I'm getting rough up on my small cap funds though, anyone know what's going on?
 


From that source:
"Across the country, about 1 in every 1,121 properties had a foreclosure filing in the third quarter. That’s a return to almost pre-pandemic levels as foreclosure moratoriums put in place in the early days of COVID-19 have expired."
A "surge" in foreclosures after the moritorium was lifted, causing them to almost return to prepandemic levels isn't really indicative of anything.
 
From that source:
"Across the country, about 1 in every 1,121 properties had a foreclosure filing in the third quarter. That’s a return to almost pre-pandemic levels as foreclosure moratoriums put in place in the early days of COVID-19 have expired."
A "surge" in foreclosures after the moritorium was lifted, causing them to almost return to prepandemic levels isn't really indicative of anything.
they are just asking questions!
 
imagine if blackrock, Berkshire, etc weren’t buying up all these foreclosures to eventually force a rental model.

I admit the housing market did not crash. But I also feel they realize the commercial reali estate model is now failing and moving to controlling residential and thus inflating the industry, etc.

you do see this in inflation and debt numbers. Couple With foreclosures and other repossession rates.

There's a glut of commercial real estate and a shortage of residential. A win-win solution to both problems would be to convert some of that commercial to residential... but zoning laws are a problem and local governments don't seem to care enough to do much about it.
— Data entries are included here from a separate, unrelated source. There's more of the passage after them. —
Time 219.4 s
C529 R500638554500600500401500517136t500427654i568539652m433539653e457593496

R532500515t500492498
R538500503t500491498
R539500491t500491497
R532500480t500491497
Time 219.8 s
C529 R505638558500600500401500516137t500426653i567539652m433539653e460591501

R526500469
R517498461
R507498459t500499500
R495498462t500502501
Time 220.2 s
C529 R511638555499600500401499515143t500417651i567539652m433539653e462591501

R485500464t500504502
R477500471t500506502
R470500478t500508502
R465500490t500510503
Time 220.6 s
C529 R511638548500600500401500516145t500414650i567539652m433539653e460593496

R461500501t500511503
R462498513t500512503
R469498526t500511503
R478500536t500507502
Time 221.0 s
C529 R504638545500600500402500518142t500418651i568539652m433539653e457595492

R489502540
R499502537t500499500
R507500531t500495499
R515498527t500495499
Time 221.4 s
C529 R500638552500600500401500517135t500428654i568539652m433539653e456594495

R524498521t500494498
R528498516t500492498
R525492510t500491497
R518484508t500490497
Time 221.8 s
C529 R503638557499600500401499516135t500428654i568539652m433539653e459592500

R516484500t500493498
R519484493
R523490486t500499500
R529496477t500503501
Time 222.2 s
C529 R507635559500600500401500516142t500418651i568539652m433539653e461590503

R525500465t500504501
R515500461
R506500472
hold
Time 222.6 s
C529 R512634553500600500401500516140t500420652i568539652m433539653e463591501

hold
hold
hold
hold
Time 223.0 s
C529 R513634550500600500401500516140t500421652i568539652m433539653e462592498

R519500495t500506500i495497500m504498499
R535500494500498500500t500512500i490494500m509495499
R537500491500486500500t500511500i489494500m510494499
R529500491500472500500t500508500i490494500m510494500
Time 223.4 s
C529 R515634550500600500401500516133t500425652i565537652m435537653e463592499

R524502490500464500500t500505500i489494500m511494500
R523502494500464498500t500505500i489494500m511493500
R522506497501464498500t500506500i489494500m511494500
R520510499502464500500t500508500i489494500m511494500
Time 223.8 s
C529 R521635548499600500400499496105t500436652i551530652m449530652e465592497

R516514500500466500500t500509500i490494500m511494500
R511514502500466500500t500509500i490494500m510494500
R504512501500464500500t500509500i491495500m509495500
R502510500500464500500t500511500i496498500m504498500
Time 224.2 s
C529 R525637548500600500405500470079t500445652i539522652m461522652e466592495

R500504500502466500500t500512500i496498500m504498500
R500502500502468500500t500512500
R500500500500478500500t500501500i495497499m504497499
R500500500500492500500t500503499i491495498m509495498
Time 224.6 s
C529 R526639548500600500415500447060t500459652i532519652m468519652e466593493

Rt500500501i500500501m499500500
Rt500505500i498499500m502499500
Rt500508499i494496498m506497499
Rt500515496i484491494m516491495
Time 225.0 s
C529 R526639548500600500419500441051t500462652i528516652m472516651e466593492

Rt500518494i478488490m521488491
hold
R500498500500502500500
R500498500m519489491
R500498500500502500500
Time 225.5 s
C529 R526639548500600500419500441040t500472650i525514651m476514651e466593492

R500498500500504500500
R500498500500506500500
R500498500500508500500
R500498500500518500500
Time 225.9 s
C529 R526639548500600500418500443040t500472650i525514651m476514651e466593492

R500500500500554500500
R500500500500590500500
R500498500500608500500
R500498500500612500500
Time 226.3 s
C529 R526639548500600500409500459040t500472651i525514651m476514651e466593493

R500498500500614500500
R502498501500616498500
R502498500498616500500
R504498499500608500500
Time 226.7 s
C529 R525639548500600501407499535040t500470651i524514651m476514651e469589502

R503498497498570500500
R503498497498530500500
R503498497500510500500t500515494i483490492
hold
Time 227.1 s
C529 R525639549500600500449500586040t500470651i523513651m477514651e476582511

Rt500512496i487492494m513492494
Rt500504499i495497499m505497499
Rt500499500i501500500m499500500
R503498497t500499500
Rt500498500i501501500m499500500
regardless of if the housing market crash happen, got to love bidenomics and it’s fall out. Based on that, I think this thread has aged well, that bidenomics is a lie and the economy sucks.

to anyone who cheers on my assessment being wrong, you literally love these mega corporations buying everything up. I guess, congrats?

Umm no?
You were wrong, it happens to all of us. Rather than trying to save face, it would be more useful to figure out why you were wrong though, if you care about being less wrong in the future.